Home > Books > Educated(107)

Educated(107)

Author:Tara Westover

Audrey said she should have stopped Shawn many years ago, before he could do to me what he’d done to her. She said that when she was young, she’d wanted to tell Mother, to ask for help, but she’d thought Mother wouldn’t believe her. She’d been right. Before her wedding, she’d experienced nightmares and flashbacks, and she’d told Mother about them. Mother had said the memories were false, impossible. I should have helped you, Audrey wrote. But when my own mother didn’t believe me, I stopped believing myself.*1

It was a mistake she was going to correct. I believe God will hold me accountable if I don’t stop Shawn from hurting anyone else, she wrote. She was going to confront him, and our parents, and she was asking me to stand with her. I am doing this with or without you. But without you, I will probably lose.

I sat in the dark for a long time. I resented her for writing me. I felt she had torn me from one world, one life, where I was happy, and dragged me back into another.

I typed a response. I told her she was right, that of course we should stop Shawn, but I asked her to do nothing until I could return to Idaho. I don’t know why I asked her to wait, what benefit I thought time would yield. I don’t know what I thought would happen when we talked to our parents, but I understood instinctively what was at stake. As long as we had never asked, it was possible to believe that they would help. To tell them was to risk the unthinkable: it was to risk learning that they already knew.

Audrey did not wait, not even a day. The next morning she showed my email to Mother. I cannot imagine the details of that conversation, but I know that for Audrey it must have been a tremendous relief, laying my words before our mother, finally able to say, I’m not crazy. It happened to Tara, too.

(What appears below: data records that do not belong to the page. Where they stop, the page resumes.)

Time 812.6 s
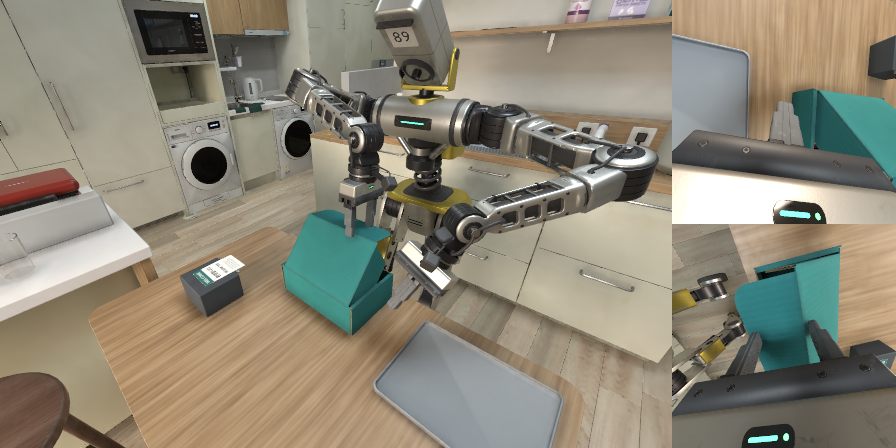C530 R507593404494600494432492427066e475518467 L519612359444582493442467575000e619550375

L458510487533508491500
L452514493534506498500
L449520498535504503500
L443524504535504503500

For all of that day, Mother pondered it. Then she decided she had to hear the words from me. It was late afternoon in Idaho, nearly midnight in England, when my mother, unsure how to place an international call, found me online. The words on the screen were small, confined to a tiny text box in the corner of the browser, but somehow they seemed to swallow the room. She told me she had read my letter. I braced myself for her rage.

It is painful to face reality, she wrote. To realize there was something ugly, and I refused to see it.*2

I had to read those lines a number of times before I understood them. Before I realized that she was not angry, not blaming me, or trying to convince me I had only imagined. She believed me.

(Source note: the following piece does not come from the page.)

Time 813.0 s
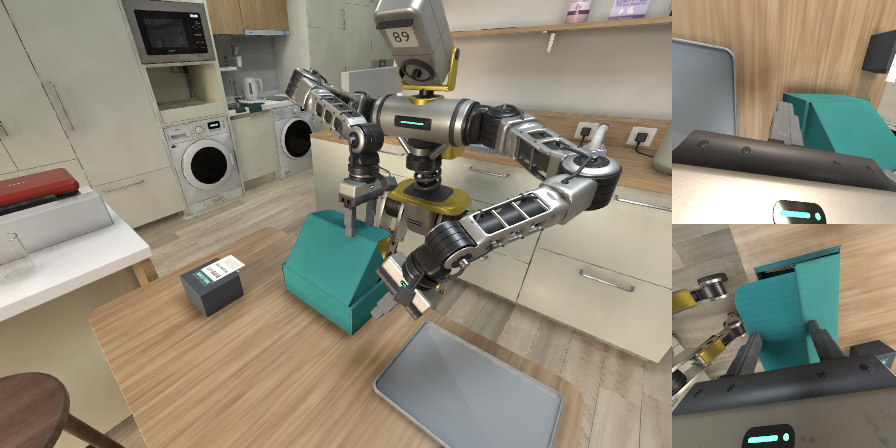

Don’t blame yourself, I told her. Your mind was never the same after the accident.

Maybe, she said. But sometimes I think we choose our illnesses, because they benefit us in some way.

I asked Mother why she’d never stopped Shawn from hurting me.

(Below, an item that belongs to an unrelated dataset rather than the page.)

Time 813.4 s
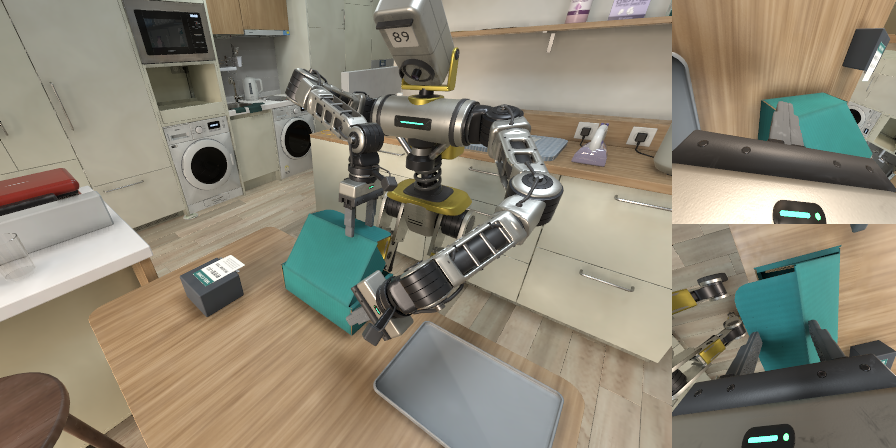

Shawn always said you picked the fights, and I guess I wanted to believe that, because it was easier. Because you were strong and rational, and anyone could see that Shawn was not.

That didn’t make sense. If I had seemed rational, why had Mother believed Shawn when he’d told her I was picking fights? That I needed to be subdued, disciplined.

I’m a mother, she said. Mothers protect. And Shawn was so damaged.

I wanted to say that she was also my mother but I didn’t. I don’t think Dad will believe any of this, I typed.

He will, she wrote. But it’s hard for him. It reminds him of the damage his bipolar has caused to our family.

I had never heard Mother admit that Dad might be mentally ill. Years before, I had told her what I’d learned in my psychology class about bipolar disorder and schizophrenia, but she had shrugged it off. Hearing her say it now felt liberating. The illness gave me something to attack besides my father, so when Mother asked why I hadn’t come to her sooner, why I hadn’t asked for help, I answered honestly.

Because you were so bullied by Dad, I said. You were not powerful in the house. Dad ran things, and he was not going to help us.

I am stronger now, she said. I no longer run scared.

When I read this, I imagined my mother as a young woman, brilliant and energetic, but also anxious and complying. Then the image changed, her body thinning, elongating, her hair flowing, long and silver.

Emily is being bullied, I wrote.

She is, Mother said. Like I was.

She is you, I said.

She is me. But we know better now. We can rewrite the story.

I asked about a memory. It was from the weeks before I’d left for BYU, after Shawn had had a particularly bad night. He’d brought Mother to tears, then plopped onto the sofa and turned on the TV. I’d found her sobbing at the kitchen table, and she’d asked me not to go to BYU. “You’re the only one strong enough to handle him,” she’d said. “I can’t, and your father can’t. It has to be you.”